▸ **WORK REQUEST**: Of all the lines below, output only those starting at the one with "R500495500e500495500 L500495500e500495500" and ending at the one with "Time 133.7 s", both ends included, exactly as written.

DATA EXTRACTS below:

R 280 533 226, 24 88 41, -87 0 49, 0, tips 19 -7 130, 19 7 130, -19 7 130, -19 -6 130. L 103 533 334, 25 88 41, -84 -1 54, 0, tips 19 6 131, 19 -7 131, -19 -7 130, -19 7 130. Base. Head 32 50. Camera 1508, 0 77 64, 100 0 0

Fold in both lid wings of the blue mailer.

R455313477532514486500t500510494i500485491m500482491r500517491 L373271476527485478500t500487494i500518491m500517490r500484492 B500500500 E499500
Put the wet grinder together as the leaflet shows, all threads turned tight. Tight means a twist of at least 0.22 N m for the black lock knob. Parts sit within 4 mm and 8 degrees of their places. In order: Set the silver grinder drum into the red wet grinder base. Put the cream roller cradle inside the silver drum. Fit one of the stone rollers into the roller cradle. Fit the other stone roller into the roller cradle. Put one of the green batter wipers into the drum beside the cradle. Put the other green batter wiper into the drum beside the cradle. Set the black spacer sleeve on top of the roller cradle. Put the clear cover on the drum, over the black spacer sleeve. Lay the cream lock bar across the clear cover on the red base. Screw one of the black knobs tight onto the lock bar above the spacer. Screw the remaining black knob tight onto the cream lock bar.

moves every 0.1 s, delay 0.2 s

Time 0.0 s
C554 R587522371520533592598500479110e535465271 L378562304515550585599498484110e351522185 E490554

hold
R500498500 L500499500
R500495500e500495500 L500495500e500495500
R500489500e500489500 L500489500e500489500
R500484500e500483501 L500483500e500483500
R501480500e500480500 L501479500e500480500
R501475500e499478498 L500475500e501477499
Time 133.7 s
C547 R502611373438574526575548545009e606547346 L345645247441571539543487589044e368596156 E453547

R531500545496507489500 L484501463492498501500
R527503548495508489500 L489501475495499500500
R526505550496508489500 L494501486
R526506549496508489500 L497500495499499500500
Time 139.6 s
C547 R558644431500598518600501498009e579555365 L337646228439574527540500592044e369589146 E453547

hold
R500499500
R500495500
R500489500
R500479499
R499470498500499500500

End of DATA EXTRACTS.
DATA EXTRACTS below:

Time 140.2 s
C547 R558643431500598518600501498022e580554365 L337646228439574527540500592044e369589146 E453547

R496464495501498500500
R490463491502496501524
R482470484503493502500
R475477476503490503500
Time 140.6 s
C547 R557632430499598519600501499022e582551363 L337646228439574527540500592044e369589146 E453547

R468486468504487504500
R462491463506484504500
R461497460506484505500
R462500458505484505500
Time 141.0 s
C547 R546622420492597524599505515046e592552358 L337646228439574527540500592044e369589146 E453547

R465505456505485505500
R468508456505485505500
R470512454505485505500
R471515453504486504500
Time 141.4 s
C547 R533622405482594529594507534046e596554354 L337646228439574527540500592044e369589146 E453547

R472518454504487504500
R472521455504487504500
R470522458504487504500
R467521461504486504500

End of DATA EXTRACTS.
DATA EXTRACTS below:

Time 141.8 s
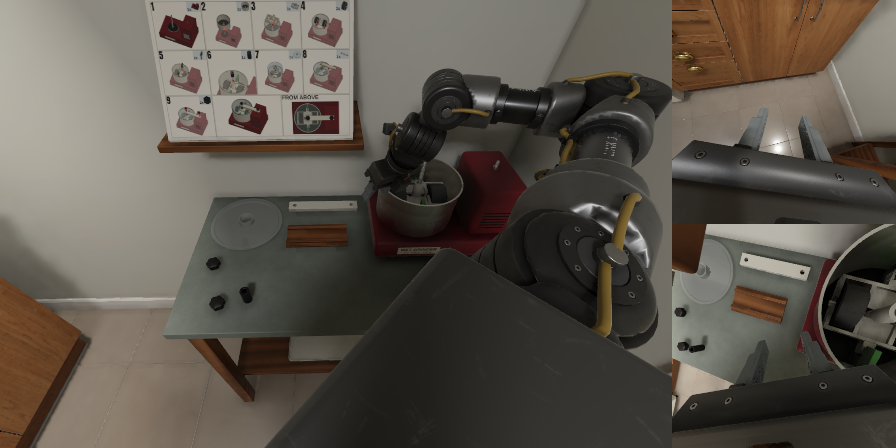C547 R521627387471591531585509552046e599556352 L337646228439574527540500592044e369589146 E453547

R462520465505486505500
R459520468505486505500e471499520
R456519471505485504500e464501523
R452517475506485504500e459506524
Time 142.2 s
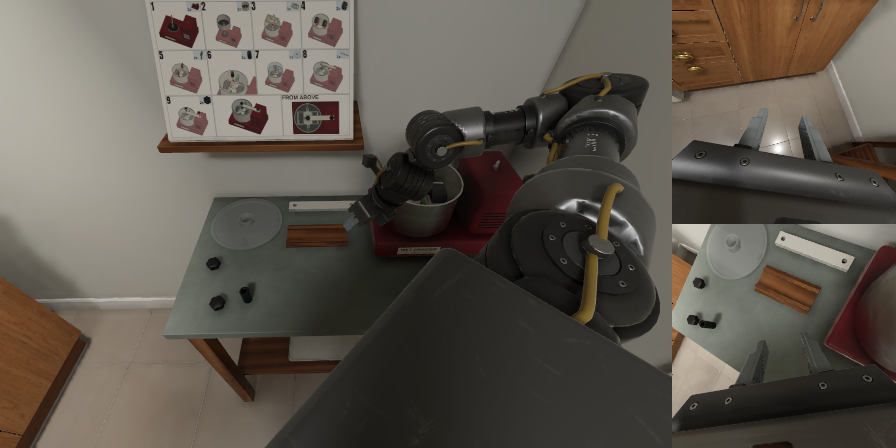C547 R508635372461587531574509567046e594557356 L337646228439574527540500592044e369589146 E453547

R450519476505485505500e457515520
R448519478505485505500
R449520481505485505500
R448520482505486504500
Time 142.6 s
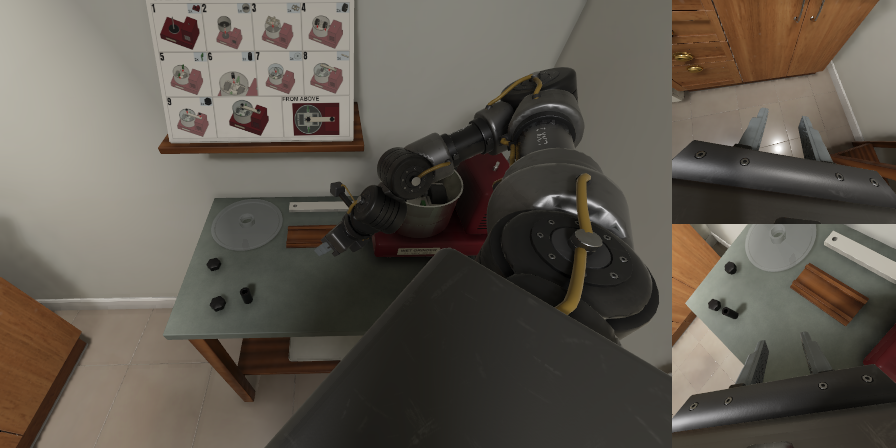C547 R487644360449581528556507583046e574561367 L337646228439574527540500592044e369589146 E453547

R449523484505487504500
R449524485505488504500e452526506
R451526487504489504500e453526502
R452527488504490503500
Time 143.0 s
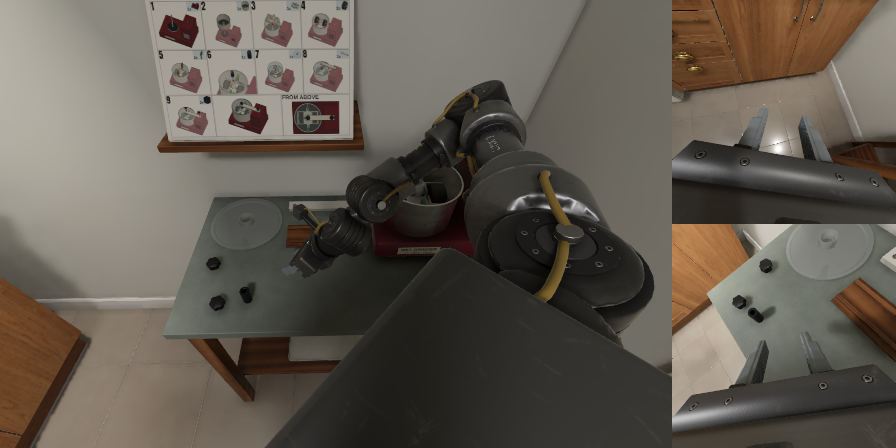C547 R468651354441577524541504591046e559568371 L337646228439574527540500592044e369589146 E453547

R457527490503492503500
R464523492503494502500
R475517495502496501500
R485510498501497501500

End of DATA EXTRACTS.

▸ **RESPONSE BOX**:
R500495500e500495500 L500495500e500495500
R500489500e500489500 L500489500e500489500
R500484500e500483501 L500483500e500483500
R501480500e500480500 L501479500e500480500
R501475500e499478498 L500475500e501477499
Time 133.7 s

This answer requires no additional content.